Zia Donna grabs Elettra violently by the arm and growls. “You shut your mouth.”

“Ow! Ma!” Elettra winces and tries to pull away. The whirling activity in the kitchen freezes, prosciutto and tomatoes practically floating mid-air.

“You want to be turned into a street whore?” She shakes Elettra viciously, danger etched into her features.

“Donna!” Nana grabs her by the shoulders and gently pries her hands away. But she’s hell-bent on proving whatever point she’s got and winds up scratching Elettra’s arm as she pulls away.

“I was kidding.” Elettra hiccups between sobs, cradling her scratched arm. “Ma, it was a joke!”

“That is nothing to laugh about!”

Zia catches my attention and tips her head towards the back half of the house, as she picks up a tray of antipasto. I know what she’s asking.

“Come, Elettra.” I wrap my arms around my cousin to hold her together as she cries. “Let’s get you cleaned up.”

“I was just kidding,” she whimpers again as we go to the little downstairs bathroom.

“You know how moms get about their daughters.” I don’t actually know, because my parents died when I was very young. Still, I think back to the argument between my aunt and uncle early this morning, and it’s enough to elicit empathy. “Family cares, even if they do it rough.”

I close the door. Elettra sits on the blue toilet so I can tend to her arm. She’s still as shaken as I am, though more, given what happened. What about this man caused my aunt to go ballistic? He’s scary as hell, sure. But that didn’t justify calling Elettra a whore waiting to happen.

Is that why Zio lost his shit this morning?

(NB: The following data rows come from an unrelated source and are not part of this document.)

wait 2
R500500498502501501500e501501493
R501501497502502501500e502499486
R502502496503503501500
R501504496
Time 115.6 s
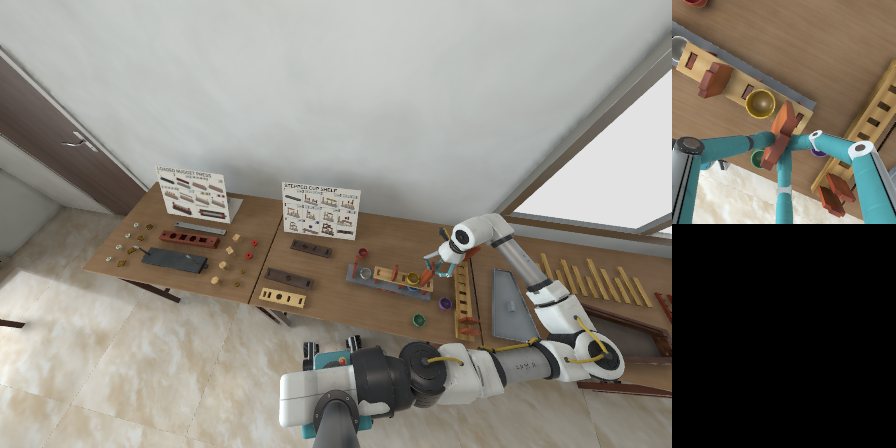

And what does that say about Santino? Is he the kind of man who only likes fallen women? Does he ruin all the girls foolish enough to flirt with him? Does he use them and then abandon them?

I try not to dwell on it too much, instead keeping focus on carefully bandaging my cousin’s arm and pretending it’s part of my final, but I can’t stop twisting back to it. So many arguments in our home today, violence from my aunt, all over this mysterious, dark man.

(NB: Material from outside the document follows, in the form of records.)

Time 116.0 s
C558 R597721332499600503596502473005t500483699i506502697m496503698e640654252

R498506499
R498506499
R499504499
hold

The king, about to receive hospitality from a man he’d made kneel and weep.

What would such a man do to me?

Would he make me kneel and weep too?

“Violetta?” Elettra says. My hands have frozen a Band-Aid inches from her wound. “Are you okay?”

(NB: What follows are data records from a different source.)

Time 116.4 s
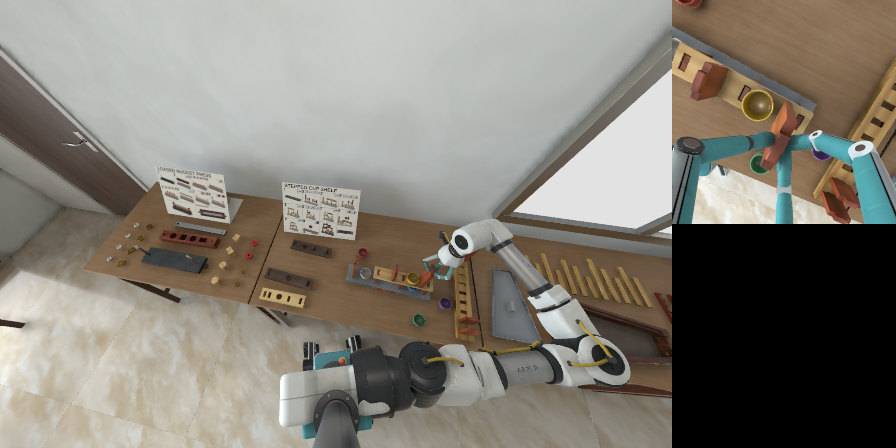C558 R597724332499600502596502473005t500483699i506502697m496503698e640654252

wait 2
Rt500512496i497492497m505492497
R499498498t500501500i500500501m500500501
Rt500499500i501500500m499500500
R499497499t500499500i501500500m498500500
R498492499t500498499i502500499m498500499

“I’m fine.” I place the adhesive strip. “Just…thinking.”

“About?”

About a man so mighty he’s called a king.

About a man whose power I felt so strongly, twice, that the memory of it lives deep in my body.

About the fear of him taking away my defenses, opening me the way heat spreads the slashes at the top of a loaf of bread, crusting my insides against my outside.

About me liking it.

Wanting it.

Fearing it.

I like sweet blonde boys who demand nothing and don’t care if I stop calling them.

I don’t want a dark-eyed king.

Except the one.

Which I can’t, because he’s terrifying.

I can’t hold the contradictions in my head, and shake them away.

“What’s going on out there?” I ask.

“I have no idea,” Elettra whispers. She watches me smooth down the bandage. “My brother was weird this morning, too. He said Daddy would never deal a daughter to the capos.”

Ah, this was about the part of my community I never had to think about. My uncle was in construction, so he dealt with it, paying what he had to pay and staying in the good graces of the criminals in charge. We observed the law of omertà like a religion.

The law of omertà is simple. You don’t speak of who runs Secondo Vasto. You don’t say or even think the words. You don’t dream of them or what they do.

You certainly don’t judge it, because the mob makes the world go around, and in the same way you don’t think of gravity or the forces that keep the planet in orbit, you don’t spend time thinking about the corruption or crime. You just pretend you’re more American than anything else, because the lie of omertà is about so much more than the mafia.